Redistribution of Income

by Dwight R. Lee
About the Author
Since the Great Depression most Americans have agreed that a principal responsibility of government is to redistribute income from the well-to-do to the impoverished and to those who are temporarily disadvantaged, most notably the unemployed. While many people complain about waste, fraud, and abuse in government income-transfer programs, or about the extent of income redistribution, few dispute the proposition that some level of redistribution is needed. Over the last twenty years, however, many economists—including some on the political left—have raised serious questions about the effectiveness of current transfer programs in helping the poor.

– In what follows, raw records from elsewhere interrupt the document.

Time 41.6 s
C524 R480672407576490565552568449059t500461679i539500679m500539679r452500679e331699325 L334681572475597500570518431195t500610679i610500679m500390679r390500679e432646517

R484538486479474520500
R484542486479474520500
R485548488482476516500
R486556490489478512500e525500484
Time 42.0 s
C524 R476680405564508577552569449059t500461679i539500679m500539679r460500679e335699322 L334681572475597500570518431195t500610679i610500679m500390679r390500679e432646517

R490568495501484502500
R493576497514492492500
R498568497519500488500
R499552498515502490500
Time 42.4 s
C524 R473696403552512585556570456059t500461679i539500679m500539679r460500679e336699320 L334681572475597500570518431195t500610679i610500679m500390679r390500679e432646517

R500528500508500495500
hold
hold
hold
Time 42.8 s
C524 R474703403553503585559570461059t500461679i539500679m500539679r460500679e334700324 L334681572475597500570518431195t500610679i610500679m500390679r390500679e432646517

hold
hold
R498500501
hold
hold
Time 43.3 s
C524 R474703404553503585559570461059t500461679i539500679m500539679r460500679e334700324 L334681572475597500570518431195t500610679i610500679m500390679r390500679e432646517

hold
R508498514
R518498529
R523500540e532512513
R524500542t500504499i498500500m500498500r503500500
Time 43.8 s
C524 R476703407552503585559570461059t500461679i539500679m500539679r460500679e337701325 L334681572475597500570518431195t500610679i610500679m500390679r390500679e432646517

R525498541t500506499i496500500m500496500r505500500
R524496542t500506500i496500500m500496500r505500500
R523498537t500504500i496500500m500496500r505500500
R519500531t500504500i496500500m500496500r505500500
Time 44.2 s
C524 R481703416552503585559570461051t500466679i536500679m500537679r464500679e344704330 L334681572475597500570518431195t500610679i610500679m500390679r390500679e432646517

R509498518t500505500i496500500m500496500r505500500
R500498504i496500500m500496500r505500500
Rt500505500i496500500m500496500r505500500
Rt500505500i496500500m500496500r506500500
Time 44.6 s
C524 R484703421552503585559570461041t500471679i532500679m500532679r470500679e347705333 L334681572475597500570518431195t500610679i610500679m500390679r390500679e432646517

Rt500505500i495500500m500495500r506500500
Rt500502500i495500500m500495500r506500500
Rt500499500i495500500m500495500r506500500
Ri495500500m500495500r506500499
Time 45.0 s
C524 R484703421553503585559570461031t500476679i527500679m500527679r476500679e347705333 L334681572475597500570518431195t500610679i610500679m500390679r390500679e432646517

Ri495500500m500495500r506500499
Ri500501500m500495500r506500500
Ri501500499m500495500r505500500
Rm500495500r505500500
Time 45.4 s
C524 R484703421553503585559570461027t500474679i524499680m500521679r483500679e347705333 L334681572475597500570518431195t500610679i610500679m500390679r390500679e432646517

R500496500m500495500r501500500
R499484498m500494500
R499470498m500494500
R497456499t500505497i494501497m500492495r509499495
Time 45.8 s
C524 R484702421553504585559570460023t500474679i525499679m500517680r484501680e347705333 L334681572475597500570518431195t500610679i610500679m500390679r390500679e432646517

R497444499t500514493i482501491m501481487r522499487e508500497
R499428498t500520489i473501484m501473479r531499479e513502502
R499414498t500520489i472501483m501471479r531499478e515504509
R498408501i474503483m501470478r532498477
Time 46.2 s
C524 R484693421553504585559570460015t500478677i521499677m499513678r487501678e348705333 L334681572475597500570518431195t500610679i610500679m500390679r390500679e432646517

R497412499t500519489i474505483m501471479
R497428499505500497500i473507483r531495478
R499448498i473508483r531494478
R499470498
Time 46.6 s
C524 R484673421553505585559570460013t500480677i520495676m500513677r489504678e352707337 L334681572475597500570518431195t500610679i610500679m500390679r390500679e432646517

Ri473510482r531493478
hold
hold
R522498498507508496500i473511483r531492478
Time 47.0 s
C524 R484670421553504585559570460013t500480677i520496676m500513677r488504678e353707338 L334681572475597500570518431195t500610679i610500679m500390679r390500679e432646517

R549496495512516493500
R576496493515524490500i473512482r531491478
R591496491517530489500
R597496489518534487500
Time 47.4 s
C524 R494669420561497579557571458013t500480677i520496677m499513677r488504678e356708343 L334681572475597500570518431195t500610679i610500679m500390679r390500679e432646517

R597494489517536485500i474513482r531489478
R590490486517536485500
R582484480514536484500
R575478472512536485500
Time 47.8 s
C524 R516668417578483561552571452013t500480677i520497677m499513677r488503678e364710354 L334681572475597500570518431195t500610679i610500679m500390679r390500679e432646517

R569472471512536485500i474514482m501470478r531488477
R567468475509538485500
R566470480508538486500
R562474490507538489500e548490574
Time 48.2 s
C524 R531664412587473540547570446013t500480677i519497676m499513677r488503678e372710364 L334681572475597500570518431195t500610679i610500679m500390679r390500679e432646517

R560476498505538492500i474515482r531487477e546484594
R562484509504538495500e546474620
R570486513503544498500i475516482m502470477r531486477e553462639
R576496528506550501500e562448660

While government policies do redistribute enormous amounts of money each year, the actual benefits to the poor may be much smaller than people presume.

Most people, of course, are certain that the government helps the poor by transferring income to them. Almost without exception academic studies and journalistic accounts of government's effect on the well-being of the poor focus exclusively on the effectiveness of transfer programs designed to redistribute income only to those in need. The fact that some government programs do indeed help the poor is taken as sufficient evidence that government helps the poor. But to know whether the net impact of all government transfer policies is really to help the poor, we need to examine government's many other transfer programs.

Such an examination quickly yields a striking fact: most redistribution by government is not from the rich to the poor. Instead, government takes from the relatively unorganized (e.g., the general taxpayer) and transfers to the relatively organized (lobbying groups with common interests or characteristics, such as the elderly and farmers). Moreover, the most important factor in determining the pattern of redistribution appears to be political power, not need. Of the more than $500 billion a year spent on public assistance and social insurance programs, only about 25 percent is allocated through means-tested programs. The other 75 percent—more than $400 billion a year—gets distributed regardless of need. Social Security payments shift approximately $270 billion of income a year to the elderly regardless of their wealth, and on average the elderly possess about twice the net worth per family as does the general population. And because qualifying for Medicare requires only that one be 65 or older, most of the more than $100 billion in annual Medicare benefits go to the nonpoor.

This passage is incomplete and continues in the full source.